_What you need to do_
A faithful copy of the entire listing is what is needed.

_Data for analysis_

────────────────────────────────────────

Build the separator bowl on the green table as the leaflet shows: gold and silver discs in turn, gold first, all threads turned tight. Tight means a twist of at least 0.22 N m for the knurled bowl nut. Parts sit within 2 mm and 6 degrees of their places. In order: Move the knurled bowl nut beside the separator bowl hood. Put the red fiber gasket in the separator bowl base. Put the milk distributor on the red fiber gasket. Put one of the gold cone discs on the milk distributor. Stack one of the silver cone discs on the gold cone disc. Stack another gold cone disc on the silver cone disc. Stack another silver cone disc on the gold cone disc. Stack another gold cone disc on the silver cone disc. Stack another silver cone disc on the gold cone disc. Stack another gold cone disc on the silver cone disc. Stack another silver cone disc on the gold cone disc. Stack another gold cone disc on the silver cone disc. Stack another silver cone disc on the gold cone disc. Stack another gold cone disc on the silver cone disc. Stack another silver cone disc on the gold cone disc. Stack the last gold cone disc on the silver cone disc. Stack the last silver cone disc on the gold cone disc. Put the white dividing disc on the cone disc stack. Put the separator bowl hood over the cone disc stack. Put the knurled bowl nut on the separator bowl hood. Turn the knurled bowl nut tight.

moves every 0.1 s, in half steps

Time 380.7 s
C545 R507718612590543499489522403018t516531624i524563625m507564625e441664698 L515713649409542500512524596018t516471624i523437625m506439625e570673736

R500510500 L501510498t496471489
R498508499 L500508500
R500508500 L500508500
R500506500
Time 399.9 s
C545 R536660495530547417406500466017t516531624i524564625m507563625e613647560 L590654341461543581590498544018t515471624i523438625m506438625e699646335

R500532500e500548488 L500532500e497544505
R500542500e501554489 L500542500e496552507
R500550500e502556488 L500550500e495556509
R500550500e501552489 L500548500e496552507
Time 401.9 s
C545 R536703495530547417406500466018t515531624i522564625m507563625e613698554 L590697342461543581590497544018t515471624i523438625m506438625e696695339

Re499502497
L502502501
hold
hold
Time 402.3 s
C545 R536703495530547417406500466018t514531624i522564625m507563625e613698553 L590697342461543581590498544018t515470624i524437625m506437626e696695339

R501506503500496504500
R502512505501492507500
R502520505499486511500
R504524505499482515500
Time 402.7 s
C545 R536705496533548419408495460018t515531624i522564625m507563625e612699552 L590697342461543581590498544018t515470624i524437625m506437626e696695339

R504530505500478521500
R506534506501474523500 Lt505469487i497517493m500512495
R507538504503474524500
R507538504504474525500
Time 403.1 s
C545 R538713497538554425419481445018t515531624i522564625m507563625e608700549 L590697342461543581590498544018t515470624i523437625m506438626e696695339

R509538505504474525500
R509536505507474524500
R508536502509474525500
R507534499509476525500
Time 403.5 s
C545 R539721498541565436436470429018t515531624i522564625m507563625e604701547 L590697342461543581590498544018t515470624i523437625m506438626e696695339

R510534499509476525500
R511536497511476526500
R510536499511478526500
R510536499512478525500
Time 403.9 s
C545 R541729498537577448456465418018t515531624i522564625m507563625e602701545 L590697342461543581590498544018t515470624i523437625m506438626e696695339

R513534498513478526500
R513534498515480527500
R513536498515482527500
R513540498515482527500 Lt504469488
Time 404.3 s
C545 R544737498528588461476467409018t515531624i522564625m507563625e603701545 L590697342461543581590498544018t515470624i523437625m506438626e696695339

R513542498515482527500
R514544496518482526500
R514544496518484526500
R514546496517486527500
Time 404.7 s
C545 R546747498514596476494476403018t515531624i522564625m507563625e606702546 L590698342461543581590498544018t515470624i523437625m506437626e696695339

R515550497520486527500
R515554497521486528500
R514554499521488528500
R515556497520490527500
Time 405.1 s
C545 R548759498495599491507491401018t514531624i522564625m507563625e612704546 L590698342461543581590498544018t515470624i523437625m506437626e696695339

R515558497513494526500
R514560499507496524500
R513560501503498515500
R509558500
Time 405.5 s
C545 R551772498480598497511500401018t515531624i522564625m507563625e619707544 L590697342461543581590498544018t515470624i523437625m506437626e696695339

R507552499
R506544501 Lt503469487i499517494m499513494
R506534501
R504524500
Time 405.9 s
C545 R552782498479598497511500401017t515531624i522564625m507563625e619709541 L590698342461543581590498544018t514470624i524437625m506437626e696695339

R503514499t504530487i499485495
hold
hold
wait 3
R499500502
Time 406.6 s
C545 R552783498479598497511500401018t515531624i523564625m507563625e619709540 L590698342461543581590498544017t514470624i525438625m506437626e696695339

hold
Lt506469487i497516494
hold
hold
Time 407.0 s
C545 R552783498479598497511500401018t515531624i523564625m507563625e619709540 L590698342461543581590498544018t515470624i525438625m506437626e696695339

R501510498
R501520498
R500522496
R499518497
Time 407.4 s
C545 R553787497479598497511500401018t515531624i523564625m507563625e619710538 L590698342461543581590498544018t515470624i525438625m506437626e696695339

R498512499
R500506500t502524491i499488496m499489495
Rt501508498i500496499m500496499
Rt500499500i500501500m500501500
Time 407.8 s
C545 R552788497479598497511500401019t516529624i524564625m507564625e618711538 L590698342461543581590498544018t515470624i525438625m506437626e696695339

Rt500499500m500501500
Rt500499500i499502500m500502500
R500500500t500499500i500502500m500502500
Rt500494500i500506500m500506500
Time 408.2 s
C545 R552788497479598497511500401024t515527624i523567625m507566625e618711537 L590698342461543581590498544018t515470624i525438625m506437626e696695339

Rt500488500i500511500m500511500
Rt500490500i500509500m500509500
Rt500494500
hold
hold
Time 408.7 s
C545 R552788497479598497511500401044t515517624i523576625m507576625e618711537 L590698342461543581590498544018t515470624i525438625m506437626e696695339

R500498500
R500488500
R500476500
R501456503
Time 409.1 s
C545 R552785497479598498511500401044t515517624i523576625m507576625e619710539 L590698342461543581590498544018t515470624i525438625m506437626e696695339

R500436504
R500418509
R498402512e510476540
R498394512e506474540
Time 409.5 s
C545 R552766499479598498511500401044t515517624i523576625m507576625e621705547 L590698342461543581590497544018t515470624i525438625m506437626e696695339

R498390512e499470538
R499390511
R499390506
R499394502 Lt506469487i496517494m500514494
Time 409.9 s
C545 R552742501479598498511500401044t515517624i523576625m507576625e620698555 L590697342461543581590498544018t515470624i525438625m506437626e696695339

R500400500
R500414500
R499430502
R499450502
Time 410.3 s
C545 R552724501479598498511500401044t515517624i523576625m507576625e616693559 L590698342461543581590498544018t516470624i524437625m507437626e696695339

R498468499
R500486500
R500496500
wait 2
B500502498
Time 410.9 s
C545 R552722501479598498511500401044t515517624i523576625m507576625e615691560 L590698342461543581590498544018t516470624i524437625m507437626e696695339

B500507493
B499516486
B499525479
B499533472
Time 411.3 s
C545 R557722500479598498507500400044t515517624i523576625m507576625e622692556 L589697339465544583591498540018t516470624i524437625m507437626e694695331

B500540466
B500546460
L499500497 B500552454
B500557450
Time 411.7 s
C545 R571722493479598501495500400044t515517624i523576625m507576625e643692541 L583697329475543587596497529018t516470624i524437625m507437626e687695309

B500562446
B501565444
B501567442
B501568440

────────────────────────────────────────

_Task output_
Build the separator bowl on the green table as the leaflet shows: gold and silver discs in turn, gold first, all threads turned tight. Tight means a twist of at least 0.22 N m for the knurled bowl nut. Parts sit within 2 mm and 6 degrees of their places. In order: Move the knurled bowl nut beside the separator bowl hood. Put the red fiber gasket in the separator bowl base. Put the milk distributor on the red fiber gasket. Put one of the gold cone discs on the milk distributor. Stack one of the silver cone discs on the gold cone disc. Stack another gold cone disc on the silver cone disc. Stack another silver cone disc on the gold cone disc. Stack another gold cone disc on the silver cone disc. Stack another silver cone disc on the gold cone disc. Stack another gold cone disc on the silver cone disc. Stack another silver cone disc on the gold cone disc. Stack another gold cone disc on the silver cone disc. Stack another silver cone disc on the gold cone disc. Stack another gold cone disc on the silver cone disc. Stack another silver cone disc on the gold cone disc. Stack the last gold cone disc on the silver cone disc. Stack the last silver cone disc on the gold cone disc. Put the white dividing disc on the cone disc stack. Put the separator bowl hood over the cone disc stack. Put the knurled bowl nut on the separator bowl hood. Turn the knurled bowl nut tight.

moves every 0.1 s, in half steps

Time 380.7 s
C545 R507718612590543499489522403018t516531624i524563625m507564625e441664698 L515713649409542500512524596018t516471624i523437625m506439625e570673736

R500510500 L501510498t496471489
R498508499 L500508500
R500508500 L500508500
R500506500
Time 399.9 s
C545 R536660495530547417406500466017t516531624i524564625m507563625e613647560 L590654341461543581590498544018t515471624i523438625m506438625e699646335

R500532500e500548488 L500532500e497544505
R500542500e501554489 L500542500e496552507
R500550500e502556488 L500550500e495556509
R500550500e501552489 L500548500e496552507
Time 401.9 s
C545 R536703495530547417406500466018t515531624i522564625m507563625e613698554 L590697342461543581590497544018t515471624i523438625m506438625e696695339

Re499502497
L502502501
hold
hold
Time 402.3 s
C545 R536703495530547417406500466018t514531624i522564625m507563625e613698553 L590697342461543581590498544018t515470624i524437625m506437626e696695339

R501506503500496504500
R502512505501492507500
R502520505499486511500
R504524505499482515500
Time 402.7 s
C545 R536705496533548419408495460018t515531624i522564625m507563625e612699552 L590697342461543581590498544018t515470624i524437625m506437626e696695339

R504530505500478521500
R506534506501474523500 Lt505469487i497517493m500512495
R507538504503474524500
R507538504504474525500
Time 403.1 s
C545 R538713497538554425419481445018t515531624i522564625m507563625e608700549 L590697342461543581590498544018t515470624i523437625m506438626e696695339

R509538505504474525500
R509536505507474524500
R508536502509474525500
R507534499509476525500
Time 403.5 s
C545 R539721498541565436436470429018t515531624i522564625m507563625e604701547 L590697342461543581590498544018t515470624i523437625m506438626e696695339

R510534499509476525500
R511536497511476526500
R510536499511478526500
R510536499512478525500
Time 403.9 s
C545 R541729498537577448456465418018t515531624i522564625m507563625e602701545 L590697342461543581590498544018t515470624i523437625m506438626e696695339

R513534498513478526500
R513534498515480527500
R513536498515482527500
R513540498515482527500 Lt504469488
Time 404.3 s
C545 R544737498528588461476467409018t515531624i522564625m507563625e603701545 L590697342461543581590498544018t515470624i523437625m506438626e696695339

R513542498515482527500
R514544496518482526500
R514544496518484526500
R514546496517486527500
Time 404.7 s
C545 R546747498514596476494476403018t515531624i522564625m507563625e606702546 L590698342461543581590498544018t515470624i523437625m506437626e696695339

R515550497520486527500
R515554497521486528500
R514554499521488528500
R515556497520490527500
Time 405.1 s
C545 R548759498495599491507491401018t514531624i522564625m507563625e612704546 L590698342461543581590498544018t515470624i523437625m506437626e696695339

R515558497513494526500
R514560499507496524500
R513560501503498515500
R509558500
Time 405.5 s
C545 R551772498480598497511500401018t515531624i522564625m507563625e619707544 L590697342461543581590498544018t515470624i523437625m506437626e696695339

R507552499
R506544501 Lt503469487i499517494m499513494
R506534501
R504524500
Time 405.9 s
C545 R552782498479598497511500401017t515531624i522564625m507563625e619709541 L590698342461543581590498544018t514470624i524437625m506437626e696695339

R503514499t504530487i499485495
hold
hold
wait 3
R499500502
Time 406.6 s
C545 R552783498479598497511500401018t515531624i523564625m507563625e619709540 L590698342461543581590498544017t514470624i525438625m506437626e696695339

hold
Lt506469487i497516494
hold
hold
Time 407.0 s
C545 R552783498479598497511500401018t515531624i523564625m507563625e619709540 L590698342461543581590498544018t515470624i525438625m506437626e696695339

R501510498
R501520498
R500522496
R499518497
Time 407.4 s
C545 R553787497479598497511500401018t515531624i523564625m507563625e619710538 L590698342461543581590498544018t515470624i525438625m506437626e696695339

R498512499
R500506500t502524491i499488496m499489495
Rt501508498i500496499m500496499
Rt500499500i500501500m500501500
Time 407.8 s
C545 R552788497479598497511500401019t516529624i524564625m507564625e618711538 L590698342461543581590498544018t515470624i525438625m506437626e696695339

Rt500499500m500501500
Rt500499500i499502500m500502500
R500500500t500499500i500502500m500502500
Rt500494500i500506500m500506500
Time 408.2 s
C545 R552788497479598497511500401024t515527624i523567625m507566625e618711537 L590698342461543581590498544018t515470624i525438625m506437626e696695339

Rt500488500i500511500m500511500
Rt500490500i500509500m500509500
Rt500494500
hold
hold
Time 408.7 s
C545 R552788497479598497511500401044t515517624i523576625m507576625e618711537 L590698342461543581590498544018t515470624i525438625m506437626e696695339

R500498500
R500488500
R500476500
R501456503
Time 409.1 s
C545 R552785497479598498511500401044t515517624i523576625m507576625e619710539 L590698342461543581590498544018t515470624i525438625m506437626e696695339

R500436504
R500418509
R498402512e510476540
R498394512e506474540
Time 409.5 s
C545 R552766499479598498511500401044t515517624i523576625m507576625e621705547 L590698342461543581590497544018t515470624i525438625m506437626e696695339

R498390512e499470538
R499390511
R499390506
R499394502 Lt506469487i496517494m500514494
Time 409.9 s
C545 R552742501479598498511500401044t515517624i523576625m507576625e620698555 L590697342461543581590498544018t515470624i525438625m506437626e696695339

R500400500
R500414500
R499430502
R499450502
Time 410.3 s
C545 R552724501479598498511500401044t515517624i523576625m507576625e616693559 L590698342461543581590498544018t516470624i524437625m507437626e696695339

R498468499
R500486500
R500496500
wait 2
B500502498
Time 410.9 s
C545 R552722501479598498511500401044t515517624i523576625m507576625e615691560 L590698342461543581590498544018t516470624i524437625m507437626e696695339

B500507493
B499516486
B499525479
B499533472
Time 411.3 s
C545 R557722500479598498507500400044t515517624i523576625m507576625e622692556 L589697339465544583591498540018t516470624i524437625m507437626e694695331

B500540466
B500546460
L499500497 B500552454
B500557450
Time 411.7 s
C545 R571722493479598501495500400044t515517624i523576625m507576625e643692541 L583697329475543587596497529018t516470624i524437625m507437626e687695309

B500562446
B501565444
B501567442
B501568440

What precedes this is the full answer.